- From: Curt Arnold <curta@hyprotech.com>
- Date: Wed, 13 Sep 2000 11:59:17 -0500
- To: "Henry S. Thompson" <ht@cogsci.ed.ac.uk>
- Cc: <www-xml-schema-comments@w3.org>
I guess you will have to mark me as unsatisfied with your described resolution to LC-55, willing to concede LC-89 as insignificant (especially relative to other schema location issues) and satisfied with LC-115 given proper documentation. LC-115: One thing that I am satisfied with is the behavior of unqualified QNames (implied in your response but also a distinct issue LC-115), as long as it is explicitly stated that they are bound to the default namespace (in someplace more prominent that in the remarks of an example in the primer).
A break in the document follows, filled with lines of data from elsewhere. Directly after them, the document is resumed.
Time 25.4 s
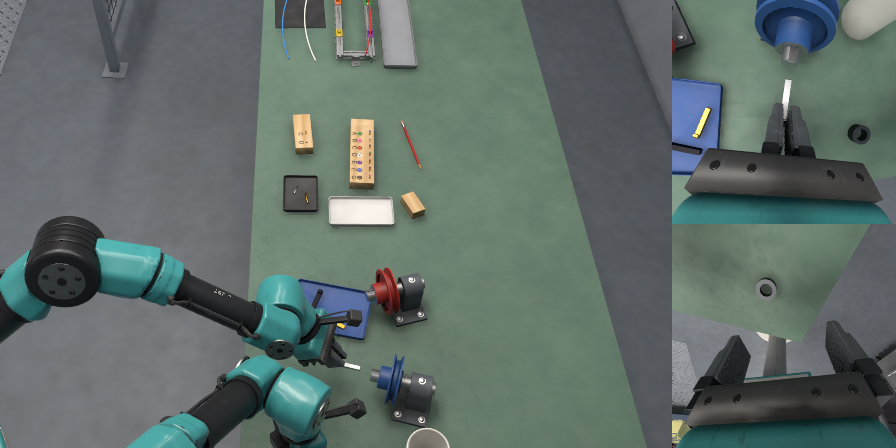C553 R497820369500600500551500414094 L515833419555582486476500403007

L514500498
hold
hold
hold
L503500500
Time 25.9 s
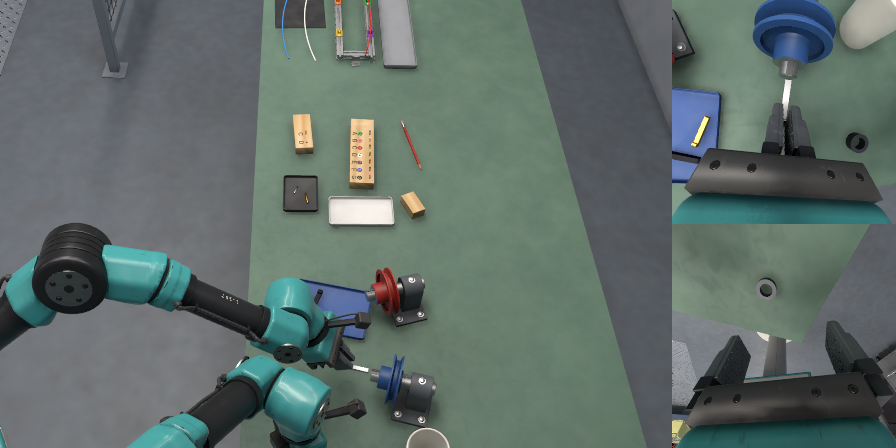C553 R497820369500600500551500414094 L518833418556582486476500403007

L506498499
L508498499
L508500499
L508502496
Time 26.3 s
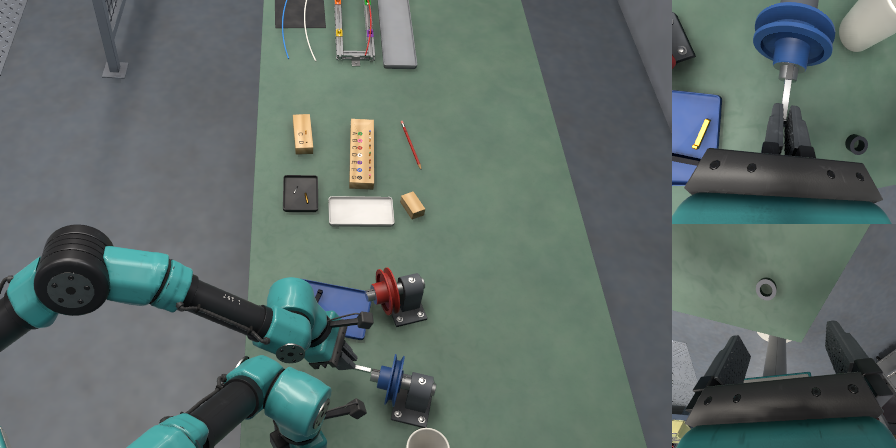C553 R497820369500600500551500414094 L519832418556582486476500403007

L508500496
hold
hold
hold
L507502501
That isn't a given since attribute names in instance documents (or the value of the name attribute of a <xsl:attribute> element) are QNames but are not bound to the default namespace. LC-55: There would be only a slight annoyance factor in separating built-in datatypes into a distinct namespace from the schema definition elements. Basically, a schema author would have to add a xmlns:dt="http://www.w3.org/1999/XMLSchema-datatypes" to the xsd:schema element use dt:integer instead of xsd:integer, and XMLSchema.xsd would import instead of include part2.xsd. I do not see that as a far-reaching and disruptive impact. The benefit would be the ability to reuse datatypes in RDF and other applications without bringing over the entirety of the schema definition language or, worse yet, creating a mirror type hierarchy. > LC-89: > You observed that there was no way for an instance, as opposed to a > schema, to appropriate a schema with no target namespace for use in > validation of elements (and attributes) with qualified names. You Actually, my issue was the reverse There is not a way for an instance that uses unqualified names to reference a schema that has a defined target namespace. The only thing that prohibits an non-namespaced instance document from using a namespaced schema is one sentence in section 6.3.2 at the end of point 3. >The second similarly provides a URI reference as a hint as to the location of a >schema document with no targetNamespace [attribute]. However, the edge case of how a schema-aware, non-namespace aware processor handles a hint may not be significant to get picky about. Especially, since there are much more significant issues with locating schema resources whose resolution could make this issue irrelevant.